С похорон генерал и Невельские зашли на поминки в семейный барак, посидели на скамейках у бревенчатой стены с казаками и матросами, каждый из которых старался подойти к генералу и поговорить. Тот всех благодарил и целовал. Пили водку. Генерал хвалил кушанья, уверял, что давно таких не ел.

Поздно вечером шли по берегу моря. Екатерина Ивановна рассказала мужу о вчерашнем разговоре. Невельской понимал все. Он решил не поминать больше про свои планы движения на юг. Не время, право! Генералу могли быть большие неприятности. Сейчас настаивать на своем бесполезно и зря раздражать человека.

В глубине души его уже шла новая работа. Гибель дочери, болезнь Коли Бошняка, гибель казаков — все это висело над ним, напоминая, что он не смеет превращаться в приказного бюрократа или лишь в ретивого исполнителя.

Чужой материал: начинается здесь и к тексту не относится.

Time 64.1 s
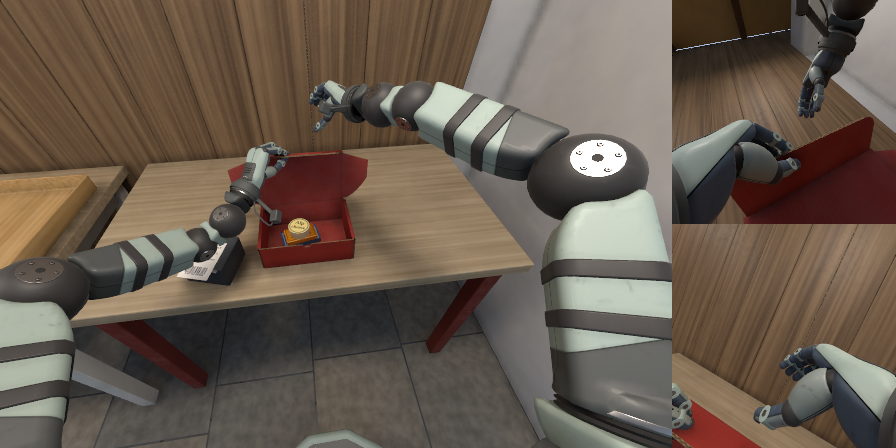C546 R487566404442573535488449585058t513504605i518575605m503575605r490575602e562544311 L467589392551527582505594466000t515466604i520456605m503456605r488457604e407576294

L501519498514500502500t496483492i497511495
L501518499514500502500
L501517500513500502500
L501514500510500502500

Муравьев рассказывал, что жена осталась на даче, за Ангарой, что она восхищена подвигами Екатерины Ивановны, ставит ее всем в пример, сама хочет на Амур, но это возможно лишь в следующем году. Помянул про поездку в Европу, рассказывал о театрах и писателях. Все интересно, слушаешь и отдыхаешь, пища есть уму, да сердце болит.

Дошли до дома. Муравьев простился с Екатериной Ивановной.

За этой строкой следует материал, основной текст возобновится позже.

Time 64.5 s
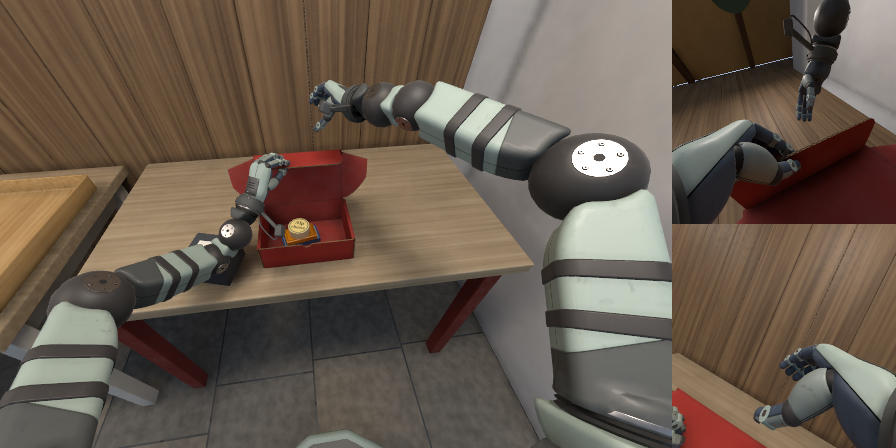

— Простите, Николай Николаевич, — вдруг сказал Невельской, когда дверь закрылась. — А Буссэ все же надо расстрелять! Судить и расстрелять!

— Не так просто, Геннадий Иванович, расстрелять Буссэ! Он — петербуржец. У него там…

Муравьев сказал это, как бы соглашаясь в душе, что расстрелять надо, хотя еще недавно весело проводил время с Николаем Васильевичем.

— Вот и… Пусть в Петербурге схватятся за головы, каков их питомец.

— Об этом можно говорить только в шутку или для отвода души! Путятин объяснил мне все. Он якобы не мог иначе поступить. А если строго судить, то стрелять надо и вас за зимовку в Императорской, и меня заодно.

— Римский сказал мне, что адмирал хотел послать шхуну вдогонку за своим распоряжением на Сахалин, отменить снятие поста. У Буссэ были мои инструкции…

Они дружески расстались. Генерал ушел во флигель. Римский-Корсаков съехал со шхуны, долго сидел у Невельских. Он рассказывал, как обмотал вал, и надеялся, что теперь течь будет меньше.

Утром шхуна ушла. Все еще спали. Невельской с генералом постояли на берегу. А через два часа на гребных судах отвалили и штабные.

Глава двадцать четвертая НОЧНОЙ РАЗГОВОР

Наша компания чувствовала, что… представляет не американское правительство, а американский народ, и потому постарались не ударить в грязь лицом[94].

Марк Твен

Вечером на полупустынную косу, по которой разгулялся ветер, заметавший песок, высадились трое американцев. Двое в плащах и в русских шапках, а третий, высокий и сухой, выше Шарпера, в куртке и в шляпе, с черной бородой, которая называется стрелкой. У него маленькие глаза под острыми и почти безбровыми надглазницами. Даже Невельской видел его впервые.

Американцы разделись в коридоре. Они в черных пиджаках и белых рубахах с крахмальными воротничками, при галстуках и в высоких сапогах.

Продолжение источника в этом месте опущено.